TowIt's back-end automatically geotags the report and compares it to local parking by-law data, including by-law types, locations, times, side(s) of street, etc.- where available. Valid reports are posted to the global feed, to the TowIt website, and passed on to municipalities and police for enforcement (where connected).

=== Technologies used under license ===
TowIt currently utilizes the following software or software libraries under license: AngularJS, Apache Cordova, Apple iTunes Store EULA, Chart.js, Google Play Distribution Agreement, Ionic Framework, MongoDB, Moment.js, Python 2.7, Python Flask, and jQuery.

== Company history ==
The TowIt application was conceived by Michael Duncan McArthur on December 5, 2014, as a response to Toronto Mayor John Tory's election mandate to "get this city moving". The application was announced via TowIt's official Twitter page on January 6, 2015. After the initial public announcement, Michael & Gregory were contacted by members of John Tory's staff on January 8, 2015, and invited to demo a prototype at Toronto City Hall on January 12, 2015. The two were also invited to meet with Toronto Councillor Norm Kelly, in his City Hall office, for a subsequent demo of the live Android application on January 28, 2015. A similar meeting and demo took place with members of the Traffic Services department of Toronto Police Service on February 2, 2015.

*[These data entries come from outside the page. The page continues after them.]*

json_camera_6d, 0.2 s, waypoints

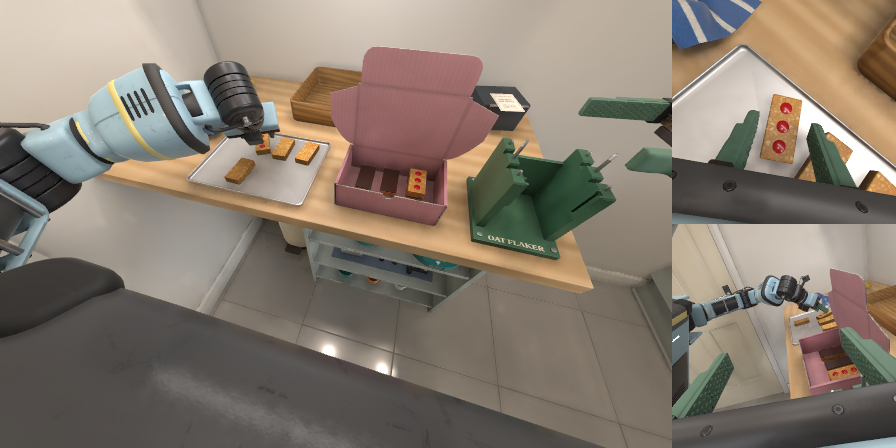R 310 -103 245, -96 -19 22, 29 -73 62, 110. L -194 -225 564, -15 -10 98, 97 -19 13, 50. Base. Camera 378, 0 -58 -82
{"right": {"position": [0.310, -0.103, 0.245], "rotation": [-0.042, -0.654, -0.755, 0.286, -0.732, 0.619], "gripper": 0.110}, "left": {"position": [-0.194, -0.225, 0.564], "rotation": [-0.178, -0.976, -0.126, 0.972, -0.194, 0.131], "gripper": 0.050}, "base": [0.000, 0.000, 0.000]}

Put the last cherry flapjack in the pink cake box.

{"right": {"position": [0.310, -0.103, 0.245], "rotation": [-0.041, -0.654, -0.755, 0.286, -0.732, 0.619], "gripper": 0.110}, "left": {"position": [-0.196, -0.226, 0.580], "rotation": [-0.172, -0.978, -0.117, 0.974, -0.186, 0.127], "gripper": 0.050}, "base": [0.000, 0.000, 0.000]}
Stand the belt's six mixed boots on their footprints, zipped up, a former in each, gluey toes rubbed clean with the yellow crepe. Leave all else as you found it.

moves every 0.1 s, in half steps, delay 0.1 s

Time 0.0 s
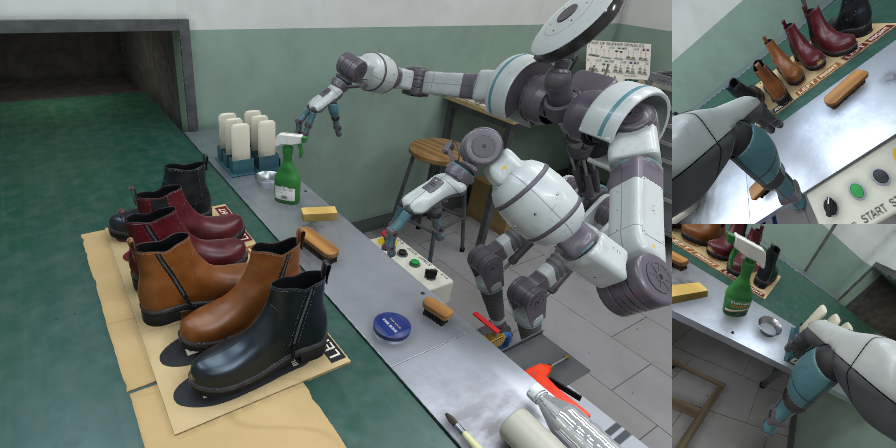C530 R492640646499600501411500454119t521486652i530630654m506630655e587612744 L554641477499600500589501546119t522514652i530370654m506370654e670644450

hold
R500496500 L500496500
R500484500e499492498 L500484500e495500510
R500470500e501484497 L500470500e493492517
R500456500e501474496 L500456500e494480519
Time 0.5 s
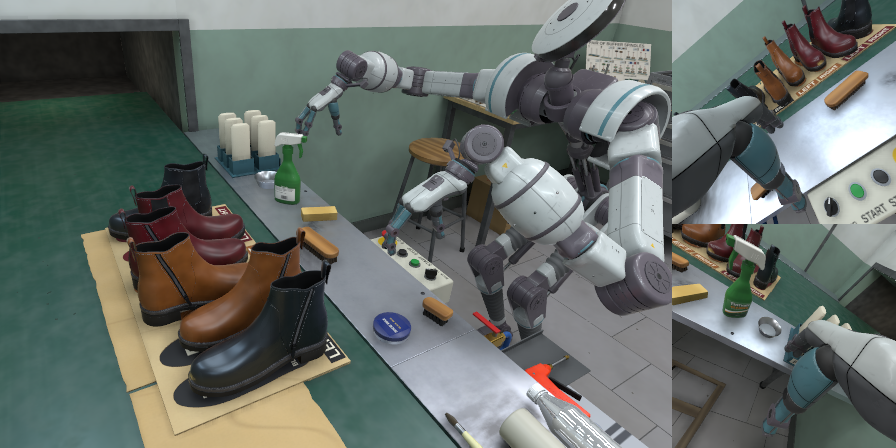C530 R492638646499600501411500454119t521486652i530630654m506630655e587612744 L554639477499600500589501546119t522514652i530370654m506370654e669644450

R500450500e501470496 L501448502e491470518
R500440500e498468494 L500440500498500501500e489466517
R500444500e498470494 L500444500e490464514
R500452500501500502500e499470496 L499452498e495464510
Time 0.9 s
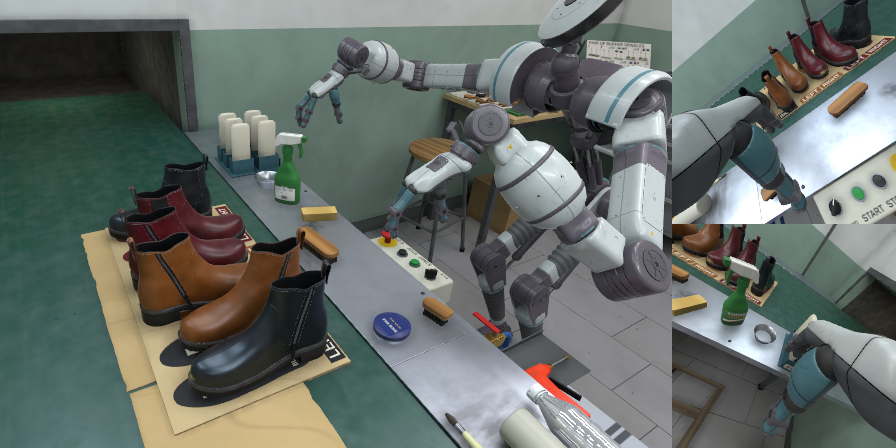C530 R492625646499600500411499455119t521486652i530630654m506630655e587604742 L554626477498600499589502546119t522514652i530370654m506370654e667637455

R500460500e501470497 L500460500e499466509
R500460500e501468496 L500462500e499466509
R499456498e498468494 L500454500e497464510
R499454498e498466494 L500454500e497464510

Michael & Gregory teamed up with friends and Toronto-based developers Dae-Seon Moon, Jesse Malone, and Marcus Veres to complete the prototype in time to meet the city's imposed demo deadline and to launch the initial Android version of the application. TowIt officially launched on the Android platform on January 16, 2015. A subsequent iOS launch took place on March 19, 2015.

=== iTunes connect acceptance issues ===
The iOS version of the application was delayed for approximately two months, only after significant deliberation with Apple's iTunes Connect review board around (as then stated) rule: "14.1 - Any App that is defamatory, offensive, mean-spirited, or likely to place the targeted individual or group in harm's way will be rejected." The result was having to remove the "Global Feed" feature from the iOS platform, in which civilian users could view all recent reports from within the application. This feature still exists on the Android platform.

=== Business and legal ===
TowIt engaged Wildeboer Dellelce, one of Canada's leading business law and transactional corporate finance law firms, on January 17, 2015. The company filed for incorporation as "TowIt Solutions Inc." by both Michael & Gregory in the Canadian province of Ontario on January 22, 2015. TowIt continues to operate under a Freemium business model. The company is 100% bootstrapped and has received no outside investment to date. TowIt was accepted into the MaRS Discovery District's Venture Services program on March 4, 2015.

=== Lobbyist registration ===
After receiving initial press coverage in January and February 2015, an unknown entity reported Michael & Gregory's initial communications with city staff to the City of Toronto's Lobbyist Registrar. This complaint resulted in legal threats of fines received on February 10, 2015, for apparently and unknowingly breaking municipal lobbying by-laws. These fines (of up to $100,000) were eventually withdrawn after Michael & Gregory immediately provided all records of communication with city officials and registered as lobbyists in the City of Toronto on the subjects of By-law / Regulation, Parking, and Technology. Their registration was accepted by the Lobbyist Registrar on March 6, 2015. However, communication with Toronto city staff was reduced greatly as a result, which the company believes may have been the desired intent of the original complaint.

=== Outreach and activism ===

TowIt encourages its global user base to reach out to their local government representatives to promote the app at the users' own will. This tactic is used not only to demonstrate grassroots support, but also to avoid future lobbying issues. On June 2, 2015, the company officially partnered with Australian campaign "No Permit No Park" who advocate for the creation of inclusive communities.

== Reception ==

The Best Planning Apps for 2016 by Planetizen, 5 Toronto apps you should be using by Indie88, 12 Best Apps Made In Canada by TechVibes.